黄芩苷
蛛网膜下腔出血
医学
药理学
麻醉
蛛网膜下腔
神经元损伤
心脏病学
病理
脑组织
作者
He Ling,Peng-Fei Ding,Jiatong Zhang,Tingting Yue,Qing-rong Zhang,Chun-Hua Hang
标识
DOI:10.2174/011570159x410095251105164024
摘要
Introduction: Subarachnoid hemorrhage (SAH) is a common subtype of stroke characterized by bleeding into the subarachnoid space. Increasing evidence suggests that neuronal ferroptosis— an iron-dependent, non-apoptotic form of cell death—contributes significantly to the secondary brain injury and poor prognosis observed in SAH patients. However, there are currently no effective pharmacological interventions specifically targeting ferroptosis in this context. Methods: In this study, network pharmacology was combined to explore the potential mechanism of baicalin in alleviating neuronal ferroptosis after SAH by Western blot, qPCR, DHE probe, TMRE probe, and transmission electron microscopy in in vivo and in vitro SAH models. Results: The results of network pharmacology showed that baicalin mainly acted on the ferroptosis marker PTGS2, and the results of KEGG analysis suggested that the effect of baicalin in attenuating ferroptosis might be realized by activating the PI3K/AKT pathway.

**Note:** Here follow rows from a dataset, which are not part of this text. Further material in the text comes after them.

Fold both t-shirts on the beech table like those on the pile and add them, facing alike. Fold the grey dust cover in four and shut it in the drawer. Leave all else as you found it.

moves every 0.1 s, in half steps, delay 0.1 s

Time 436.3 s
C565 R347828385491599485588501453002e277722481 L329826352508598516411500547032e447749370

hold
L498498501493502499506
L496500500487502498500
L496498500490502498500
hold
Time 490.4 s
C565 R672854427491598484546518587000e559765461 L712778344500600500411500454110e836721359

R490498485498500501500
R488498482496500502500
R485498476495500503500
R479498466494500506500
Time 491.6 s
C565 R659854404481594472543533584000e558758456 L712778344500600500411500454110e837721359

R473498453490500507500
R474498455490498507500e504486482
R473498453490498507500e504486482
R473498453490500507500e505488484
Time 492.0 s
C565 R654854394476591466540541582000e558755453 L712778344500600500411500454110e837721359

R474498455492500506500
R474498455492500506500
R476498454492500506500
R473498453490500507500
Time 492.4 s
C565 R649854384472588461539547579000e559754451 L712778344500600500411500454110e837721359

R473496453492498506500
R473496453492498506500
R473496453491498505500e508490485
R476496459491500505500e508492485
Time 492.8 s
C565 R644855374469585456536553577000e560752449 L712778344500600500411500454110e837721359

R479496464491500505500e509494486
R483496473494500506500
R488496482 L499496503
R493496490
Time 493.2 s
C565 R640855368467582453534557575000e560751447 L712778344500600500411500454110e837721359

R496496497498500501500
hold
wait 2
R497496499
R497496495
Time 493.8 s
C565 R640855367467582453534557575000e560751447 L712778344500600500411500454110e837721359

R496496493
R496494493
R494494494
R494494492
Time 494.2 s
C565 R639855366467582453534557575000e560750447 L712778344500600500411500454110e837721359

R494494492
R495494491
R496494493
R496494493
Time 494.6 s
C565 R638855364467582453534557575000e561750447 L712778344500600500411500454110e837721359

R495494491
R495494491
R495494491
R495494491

Baicalin partially restored the SAH-induced reduction of GPX4 expression and effectively suppressed the upregulation of NLRP3. These effects were abolished by the PI3K/AKT inhibitor LY294002. Baicalin was found to be effective in improving neurological function in mice in an in vivo SAH model. Discussion: This study demonstrated that baicalin attenuates neuronal ferroptosis after SAH by activating the PI3K/AKT pathway, which in turn upregulates GPX4 and suppresses NLRP3. These findings offer new insights into the pharmacological treatment of neuronal ferroptosis following SAH. Conclusion: Baicalin can alleviate ferroptosis after SAH by activating the PI3K/AKT pathway.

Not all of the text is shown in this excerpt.